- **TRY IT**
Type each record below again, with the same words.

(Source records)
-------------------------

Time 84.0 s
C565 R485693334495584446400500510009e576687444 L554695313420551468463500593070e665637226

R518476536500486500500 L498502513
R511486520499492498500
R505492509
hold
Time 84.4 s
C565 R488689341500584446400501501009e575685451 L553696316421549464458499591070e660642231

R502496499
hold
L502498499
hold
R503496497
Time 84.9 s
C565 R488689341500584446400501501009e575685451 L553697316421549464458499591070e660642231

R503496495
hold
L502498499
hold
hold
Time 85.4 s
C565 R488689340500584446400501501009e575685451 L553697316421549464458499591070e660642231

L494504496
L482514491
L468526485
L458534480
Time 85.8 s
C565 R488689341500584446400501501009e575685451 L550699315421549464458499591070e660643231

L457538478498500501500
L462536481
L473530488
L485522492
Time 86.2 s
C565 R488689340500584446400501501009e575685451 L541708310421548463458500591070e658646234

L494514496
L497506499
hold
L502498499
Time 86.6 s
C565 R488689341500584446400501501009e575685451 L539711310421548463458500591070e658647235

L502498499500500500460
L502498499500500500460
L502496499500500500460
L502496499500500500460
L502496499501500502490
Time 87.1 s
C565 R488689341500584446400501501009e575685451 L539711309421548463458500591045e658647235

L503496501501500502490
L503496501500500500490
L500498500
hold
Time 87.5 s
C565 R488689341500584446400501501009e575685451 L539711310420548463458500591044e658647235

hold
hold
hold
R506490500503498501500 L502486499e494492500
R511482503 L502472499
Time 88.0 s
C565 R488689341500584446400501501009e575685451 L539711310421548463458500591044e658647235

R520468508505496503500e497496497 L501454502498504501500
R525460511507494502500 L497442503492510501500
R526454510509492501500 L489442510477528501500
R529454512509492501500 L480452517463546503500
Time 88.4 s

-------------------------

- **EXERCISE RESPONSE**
Time 84.0 s
C565 R485693334495584446400500510009e576687444 L554695313420551468463500593070e665637226

R518476536500486500500 L498502513
R511486520499492498500
R505492509
hold
Time 84.4 s
C565 R488689341500584446400501501009e575685451 L553696316421549464458499591070e660642231

R502496499
hold
L502498499
hold
R503496497
Time 84.9 s
C565 R488689341500584446400501501009e575685451 L553697316421549464458499591070e660642231

R503496495
hold
L502498499
hold
hold
Time 85.4 s
C565 R488689340500584446400501501009e575685451 L553697316421549464458499591070e660642231

L494504496
L482514491
L468526485
L458534480
Time 85.8 s
C565 R488689341500584446400501501009e575685451 L550699315421549464458499591070e660643231

L457538478498500501500
L462536481
L473530488
L485522492
Time 86.2 s
C565 R488689340500584446400501501009e575685451 L541708310421548463458500591070e658646234

L494514496
L497506499
hold
L502498499
Time 86.6 s
C565 R488689341500584446400501501009e575685451 L539711310421548463458500591070e658647235

L502498499500500500460
L502498499500500500460
L502496499500500500460
L502496499500500500460
L502496499501500502490
Time 87.1 s
C565 R488689341500584446400501501009e575685451 L539711309421548463458500591045e658647235

L503496501501500502490
L503496501500500500490
L500498500
hold
Time 87.5 s
C565 R488689341500584446400501501009e575685451 L539711310420548463458500591044e658647235

hold
hold
hold
R506490500503498501500 L502486499e494492500
R511482503 L502472499
Time 88.0 s
C565 R488689341500584446400501501009e575685451 L539711310421548463458500591044e658647235

R520468508505496503500e497496497 L501454502498504501500
R525460511507494502500 L497442503492510501500
R526454510509492501500 L489442510477528501500
R529454512509492501500 L480452517463546503500
Time 88.4 s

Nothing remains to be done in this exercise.